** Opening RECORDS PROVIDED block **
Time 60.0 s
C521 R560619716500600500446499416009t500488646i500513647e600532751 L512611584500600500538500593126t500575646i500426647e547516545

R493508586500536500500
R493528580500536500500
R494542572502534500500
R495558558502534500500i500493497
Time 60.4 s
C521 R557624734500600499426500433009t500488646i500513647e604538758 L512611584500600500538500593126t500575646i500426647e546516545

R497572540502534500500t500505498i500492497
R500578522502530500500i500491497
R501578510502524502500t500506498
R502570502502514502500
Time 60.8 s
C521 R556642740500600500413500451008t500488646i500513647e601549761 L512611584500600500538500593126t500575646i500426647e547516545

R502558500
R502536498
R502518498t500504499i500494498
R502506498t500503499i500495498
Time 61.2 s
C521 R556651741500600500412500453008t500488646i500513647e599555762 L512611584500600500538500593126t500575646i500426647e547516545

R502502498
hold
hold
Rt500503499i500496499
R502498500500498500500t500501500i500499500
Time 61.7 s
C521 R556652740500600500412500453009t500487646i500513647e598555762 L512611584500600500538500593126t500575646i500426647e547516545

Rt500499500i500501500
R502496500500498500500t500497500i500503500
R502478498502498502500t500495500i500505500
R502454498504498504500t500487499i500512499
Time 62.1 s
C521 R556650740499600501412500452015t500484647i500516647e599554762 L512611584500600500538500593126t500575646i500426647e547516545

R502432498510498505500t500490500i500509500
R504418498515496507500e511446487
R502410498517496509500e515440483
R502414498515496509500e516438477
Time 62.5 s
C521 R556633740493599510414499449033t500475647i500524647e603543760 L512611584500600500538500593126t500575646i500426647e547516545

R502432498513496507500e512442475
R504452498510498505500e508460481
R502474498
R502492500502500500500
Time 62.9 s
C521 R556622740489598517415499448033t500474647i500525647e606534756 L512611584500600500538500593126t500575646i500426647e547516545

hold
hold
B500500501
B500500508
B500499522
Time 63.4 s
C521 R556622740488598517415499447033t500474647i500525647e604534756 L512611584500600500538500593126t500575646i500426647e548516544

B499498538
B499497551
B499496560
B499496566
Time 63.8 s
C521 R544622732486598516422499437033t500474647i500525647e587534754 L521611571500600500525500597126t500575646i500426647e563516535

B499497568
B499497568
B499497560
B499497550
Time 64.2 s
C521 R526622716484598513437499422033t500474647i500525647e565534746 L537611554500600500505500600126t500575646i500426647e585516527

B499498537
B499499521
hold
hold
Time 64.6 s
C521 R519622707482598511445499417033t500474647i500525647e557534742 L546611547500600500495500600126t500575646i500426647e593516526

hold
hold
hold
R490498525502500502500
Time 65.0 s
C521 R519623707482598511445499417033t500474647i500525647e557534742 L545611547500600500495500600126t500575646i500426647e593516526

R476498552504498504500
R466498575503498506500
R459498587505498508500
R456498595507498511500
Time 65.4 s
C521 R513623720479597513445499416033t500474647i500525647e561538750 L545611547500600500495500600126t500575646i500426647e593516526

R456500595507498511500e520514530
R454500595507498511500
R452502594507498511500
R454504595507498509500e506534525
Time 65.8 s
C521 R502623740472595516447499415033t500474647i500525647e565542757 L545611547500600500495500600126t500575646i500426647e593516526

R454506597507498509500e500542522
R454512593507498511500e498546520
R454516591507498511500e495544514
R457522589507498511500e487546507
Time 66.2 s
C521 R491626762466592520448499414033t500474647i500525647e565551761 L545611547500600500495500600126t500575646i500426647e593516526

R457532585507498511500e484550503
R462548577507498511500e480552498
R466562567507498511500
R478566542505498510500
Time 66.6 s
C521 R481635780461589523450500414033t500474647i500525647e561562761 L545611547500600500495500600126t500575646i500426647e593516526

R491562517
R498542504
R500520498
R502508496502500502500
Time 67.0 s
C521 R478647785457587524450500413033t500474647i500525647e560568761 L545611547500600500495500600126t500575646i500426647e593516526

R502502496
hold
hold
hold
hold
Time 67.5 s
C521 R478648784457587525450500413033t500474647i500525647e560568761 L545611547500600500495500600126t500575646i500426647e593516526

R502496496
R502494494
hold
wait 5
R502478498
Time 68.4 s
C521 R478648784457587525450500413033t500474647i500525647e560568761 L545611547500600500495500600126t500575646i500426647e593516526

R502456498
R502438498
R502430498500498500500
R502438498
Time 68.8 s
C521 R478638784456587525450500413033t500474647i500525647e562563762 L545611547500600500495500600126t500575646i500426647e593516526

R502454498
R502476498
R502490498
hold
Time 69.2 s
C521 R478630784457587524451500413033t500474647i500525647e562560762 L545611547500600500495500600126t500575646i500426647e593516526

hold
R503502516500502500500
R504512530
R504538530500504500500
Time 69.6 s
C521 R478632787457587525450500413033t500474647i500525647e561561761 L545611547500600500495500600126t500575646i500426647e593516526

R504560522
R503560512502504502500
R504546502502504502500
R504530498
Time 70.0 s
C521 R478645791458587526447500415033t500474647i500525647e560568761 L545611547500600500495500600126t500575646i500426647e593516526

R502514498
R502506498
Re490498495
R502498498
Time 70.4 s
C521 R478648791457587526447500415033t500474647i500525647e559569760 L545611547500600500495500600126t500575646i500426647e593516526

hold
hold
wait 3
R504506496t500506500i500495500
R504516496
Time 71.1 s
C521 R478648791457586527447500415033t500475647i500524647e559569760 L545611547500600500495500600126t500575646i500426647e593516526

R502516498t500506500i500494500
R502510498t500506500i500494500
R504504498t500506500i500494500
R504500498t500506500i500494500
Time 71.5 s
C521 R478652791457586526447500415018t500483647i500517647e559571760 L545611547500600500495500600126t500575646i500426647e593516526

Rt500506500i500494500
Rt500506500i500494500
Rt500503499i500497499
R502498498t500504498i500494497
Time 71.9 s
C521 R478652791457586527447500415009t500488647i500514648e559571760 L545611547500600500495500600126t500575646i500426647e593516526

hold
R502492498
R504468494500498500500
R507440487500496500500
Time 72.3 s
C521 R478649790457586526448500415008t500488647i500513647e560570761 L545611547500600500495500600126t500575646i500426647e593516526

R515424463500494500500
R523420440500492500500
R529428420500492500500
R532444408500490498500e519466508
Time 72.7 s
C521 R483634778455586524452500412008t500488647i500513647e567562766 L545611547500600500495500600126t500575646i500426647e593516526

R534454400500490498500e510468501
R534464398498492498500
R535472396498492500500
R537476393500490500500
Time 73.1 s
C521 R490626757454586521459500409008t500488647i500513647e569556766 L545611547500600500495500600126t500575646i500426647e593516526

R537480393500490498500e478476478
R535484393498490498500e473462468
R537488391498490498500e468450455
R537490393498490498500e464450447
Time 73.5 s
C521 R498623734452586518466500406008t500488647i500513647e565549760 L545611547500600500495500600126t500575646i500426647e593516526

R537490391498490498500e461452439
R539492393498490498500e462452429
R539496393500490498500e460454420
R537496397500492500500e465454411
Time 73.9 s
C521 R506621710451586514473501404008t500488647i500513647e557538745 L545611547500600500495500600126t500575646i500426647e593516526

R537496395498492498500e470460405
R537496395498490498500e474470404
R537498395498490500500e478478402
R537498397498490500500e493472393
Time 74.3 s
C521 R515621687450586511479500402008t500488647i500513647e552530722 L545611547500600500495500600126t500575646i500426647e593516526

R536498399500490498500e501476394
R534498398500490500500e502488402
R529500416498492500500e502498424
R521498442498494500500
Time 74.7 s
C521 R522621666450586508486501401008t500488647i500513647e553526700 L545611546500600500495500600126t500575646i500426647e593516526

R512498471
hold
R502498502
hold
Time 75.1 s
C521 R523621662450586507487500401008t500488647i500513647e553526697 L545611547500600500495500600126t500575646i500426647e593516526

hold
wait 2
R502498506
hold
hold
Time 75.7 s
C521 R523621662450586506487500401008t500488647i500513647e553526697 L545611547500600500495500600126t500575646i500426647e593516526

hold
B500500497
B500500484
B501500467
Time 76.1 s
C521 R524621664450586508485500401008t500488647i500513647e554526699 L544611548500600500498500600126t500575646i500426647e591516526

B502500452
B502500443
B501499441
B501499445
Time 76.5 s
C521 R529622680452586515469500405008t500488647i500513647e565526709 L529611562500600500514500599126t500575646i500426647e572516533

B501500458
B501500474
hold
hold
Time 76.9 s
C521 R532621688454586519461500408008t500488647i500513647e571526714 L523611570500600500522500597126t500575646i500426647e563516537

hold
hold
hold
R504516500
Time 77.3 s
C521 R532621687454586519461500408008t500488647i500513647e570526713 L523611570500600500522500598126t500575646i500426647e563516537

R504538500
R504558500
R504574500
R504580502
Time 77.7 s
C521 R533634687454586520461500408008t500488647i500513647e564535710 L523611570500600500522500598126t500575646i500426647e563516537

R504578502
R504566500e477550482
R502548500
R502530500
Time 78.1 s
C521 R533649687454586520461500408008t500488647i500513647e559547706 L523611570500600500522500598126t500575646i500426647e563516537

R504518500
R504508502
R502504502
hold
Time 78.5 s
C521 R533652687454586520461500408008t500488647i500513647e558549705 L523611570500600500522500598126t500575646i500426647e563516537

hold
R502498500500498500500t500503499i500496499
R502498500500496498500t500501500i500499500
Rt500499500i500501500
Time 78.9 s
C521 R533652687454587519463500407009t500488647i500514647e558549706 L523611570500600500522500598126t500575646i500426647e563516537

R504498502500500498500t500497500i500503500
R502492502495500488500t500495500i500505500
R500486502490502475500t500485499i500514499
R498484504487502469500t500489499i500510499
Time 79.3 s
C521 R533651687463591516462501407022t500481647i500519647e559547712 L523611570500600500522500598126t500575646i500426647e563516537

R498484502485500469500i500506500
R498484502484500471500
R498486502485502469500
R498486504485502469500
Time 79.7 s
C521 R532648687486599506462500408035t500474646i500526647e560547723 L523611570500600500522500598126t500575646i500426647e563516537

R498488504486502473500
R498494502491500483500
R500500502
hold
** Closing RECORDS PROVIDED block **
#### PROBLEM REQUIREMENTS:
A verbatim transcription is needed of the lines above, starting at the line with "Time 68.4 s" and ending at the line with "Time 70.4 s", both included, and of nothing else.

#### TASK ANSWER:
Time 68.4 s
C521 R478648784457587525450500413033t500474647i500525647e560568761 L545611547500600500495500600126t500575646i500426647e593516526

R502456498
R502438498
R502430498500498500500
R502438498
Time 68.8 s
C521 R478638784456587525450500413033t500474647i500525647e562563762 L545611547500600500495500600126t500575646i500426647e593516526

R502454498
R502476498
R502490498
hold
Time 69.2 s
C521 R478630784457587524451500413033t500474647i500525647e562560762 L545611547500600500495500600126t500575646i500426647e593516526

hold
R503502516500502500500
R504512530
R504538530500504500500
Time 69.6 s
C521 R478632787457587525450500413033t500474647i500525647e561561761 L545611547500600500495500600126t500575646i500426647e593516526

R504560522
R503560512502504502500
R504546502502504502500
R504530498
Time 70.0 s
C521 R478645791458587526447500415033t500474647i500525647e560568761 L545611547500600500495500600126t500575646i500426647e593516526

R502514498
R502506498
Re490498495
R502498498
Time 70.4 s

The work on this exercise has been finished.